Monday, February 02, 2015

Salemtown needs to stay a place friendly to children

At the last Salemtown neighborhood association meeting, someone other than me (for which I am thankful) suggested to the officers that more social events be planned for families with children.

That request was made after the officers handed out a list of planned social events somewhat bereft of events explicitly child-friendly: a Mardi Gras Mixer, Pink Flamingo Happy Hour, Progressive Dinner, Chili Cook Off, Sip 'N Stroll. Those are all lovely events I'm sure, but they seem designed more for empty nesters or for parents with babysitters on constant call rather than for those of us who are committed to spending time with our children. I have experienced the Salemtown Halloween Block Party, which is apparently on for 2015, too. While it did not deter the number of kids that came through for candy, it was organized more as a street festival for the concert-and-beer crowd. The "kids tent" was a single table under a small awning.

I thought the officers could have taken the criticism more constructively than they did. They basically told the parent that she should participate in the social committee if she wanted to see more kid-friendly events because none of the members of the social committee have children. I believe that the suggestion was made with good intentions, but it did not come across as a constructive suggestion to me.

I should be perfectly honest and say that this was not the first time I have seen coolness expressed by empty nesters toward families with children in Salemtown. Across 10 years it has been a challenge at times and with some exceptions to convince them to either co-sponsor or join in more kid-friendly events. At times parents here have organized events on our own the absence of association sponsorship. We've had outings to parks and water parks. We've gone to get ice cream. We've attended puppet shows at the public library. In the fall we've gone to scout pumpkins at Farmers Market. One of our more popular regular events we organized apart from SNNA in the past was our "Kid Klatch" events. They were generally at Morgan Park, but one time we had a "Jane's Walk" to Bicentennial Mall ending with a picnic and kite-flying.

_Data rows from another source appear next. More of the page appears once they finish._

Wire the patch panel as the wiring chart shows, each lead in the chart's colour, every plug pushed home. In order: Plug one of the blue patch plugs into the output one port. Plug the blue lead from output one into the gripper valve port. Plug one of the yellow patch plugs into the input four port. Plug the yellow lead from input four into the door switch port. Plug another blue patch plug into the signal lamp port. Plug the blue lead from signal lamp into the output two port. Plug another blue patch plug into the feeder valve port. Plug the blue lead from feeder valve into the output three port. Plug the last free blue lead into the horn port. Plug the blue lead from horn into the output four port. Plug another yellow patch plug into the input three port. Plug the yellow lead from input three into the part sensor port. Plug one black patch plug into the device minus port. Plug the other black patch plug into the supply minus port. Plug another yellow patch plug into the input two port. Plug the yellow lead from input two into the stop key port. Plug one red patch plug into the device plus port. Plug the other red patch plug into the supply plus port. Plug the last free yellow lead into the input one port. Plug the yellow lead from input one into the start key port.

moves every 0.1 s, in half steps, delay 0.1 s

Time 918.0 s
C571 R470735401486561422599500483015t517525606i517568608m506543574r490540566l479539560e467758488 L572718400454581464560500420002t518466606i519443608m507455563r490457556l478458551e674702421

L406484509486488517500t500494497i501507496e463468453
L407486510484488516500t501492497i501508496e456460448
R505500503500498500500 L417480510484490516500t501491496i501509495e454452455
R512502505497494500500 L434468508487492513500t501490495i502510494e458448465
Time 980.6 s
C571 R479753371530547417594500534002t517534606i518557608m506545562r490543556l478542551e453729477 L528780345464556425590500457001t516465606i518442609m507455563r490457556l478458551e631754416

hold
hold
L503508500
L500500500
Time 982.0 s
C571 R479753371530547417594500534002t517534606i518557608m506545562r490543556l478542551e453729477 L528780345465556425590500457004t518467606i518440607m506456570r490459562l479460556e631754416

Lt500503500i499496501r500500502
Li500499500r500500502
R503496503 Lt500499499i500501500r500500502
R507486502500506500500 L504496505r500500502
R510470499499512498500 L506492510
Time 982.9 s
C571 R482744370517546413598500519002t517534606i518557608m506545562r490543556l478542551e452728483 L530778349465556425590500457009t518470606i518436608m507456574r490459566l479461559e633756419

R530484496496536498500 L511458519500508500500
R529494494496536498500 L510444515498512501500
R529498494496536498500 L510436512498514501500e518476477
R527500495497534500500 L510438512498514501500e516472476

While SNNA may have a knack for planning adult-oriented events, I believe our association can do a better job of sponsoring and incorporating kid-friendly events. Here are a few suggestions:

  • Rather than obliging parents to join a committee if they want to see events that their children can attend, invite the parents to meet with the social committee one-time or in a short series of coffees or lunches, kids in tow, so that the committee can get feedback for planning. Who knows, a couple of parents might take charge of their own suggestions to the committee. It is generally not effective or sensitive to tell people who suggest social events that they join the association's social committee. The reason we have committees is to divide the organizing labor and it becomes unrealistic to oblige every person who makes suggestions to join the committee. The committee would be come ridiculously and cumbersomely large under such logic. The social committee should field ideas on how to make their slate stronger, not dismiss those who cannot or will not serve.
  • Put SNNA in front of the parade. If you don't produce social events for families with children, the parents are likely to go ahead and organize them without you. We did 3 years ago when we started to feel less support from the association. I have been to fewer and fewer Salemtown Neighbors social events since 2012, because frankly I want to spend my free time with family members. Until it sinks in at SNNA that they can actually get more Salemtown families to attend by attracting them with kid-friendly events, then I'll not likely attend many adult-oriented ones as I have in the distant past. To put it more positively: find events that parents are already planning and ask if the association can do anything to assist. Get SNNA's name on the event. What can it hurt?
  • Use child-friendly social events as a tool to expand membership. I've lived here 10 years. Salemtown, unlike Germantown, has always had bunches of kids around the neighborhood. It is true now, more than ever. Daily in warmer weather I see young couples walking by with strollers. At times I wonder if we are undergoing a baby boom. Other parents on my block have play days for the kids that their kids go to school with. SNNA has to make more of an effort to attract these families and keep them in Salemtown. No one is asking empty nesters to open up their homes for our kids to barrel around their fragile decorations. But SNNA officers need to find a way to reach out to families with children, if for no other reason that it makes the association stronger and more diverse.
  • Promote diversity. An urban neighborhood is generationally diverse when it has children as well as young adults, retirees, and middle aged-empty nesters. If Salemtown were a neighborhood exclusively dominated by empty nesters, it would be a tedious and boring place. I'm speaking as a person who did not have his first child until the age of 29; as one who will be an empty-nester once again in less than a decade. Any neighborhood worth its salt needs the presence of some children for enrichment.
  • Express mutual interest by showing up once in a while. I have attended events in Salemtown to celebrate someone's promotion, birthday, engagement, marriage, move-in, move-out and a host of other special occasions that were important for me to support. On the other side of the ledger, I don't recall empty nesters showing up to one of my kid's basketball games or her art shows or her theater performances. I am not expressing resentment in that statement. I'm merely pointing out that one hand washes the other. It is unrealistic to expect parents to continue to find a babysitter to celebrate your milestones when you won't calendar and attend to those of their children. Mutuality, by definition, goes both ways.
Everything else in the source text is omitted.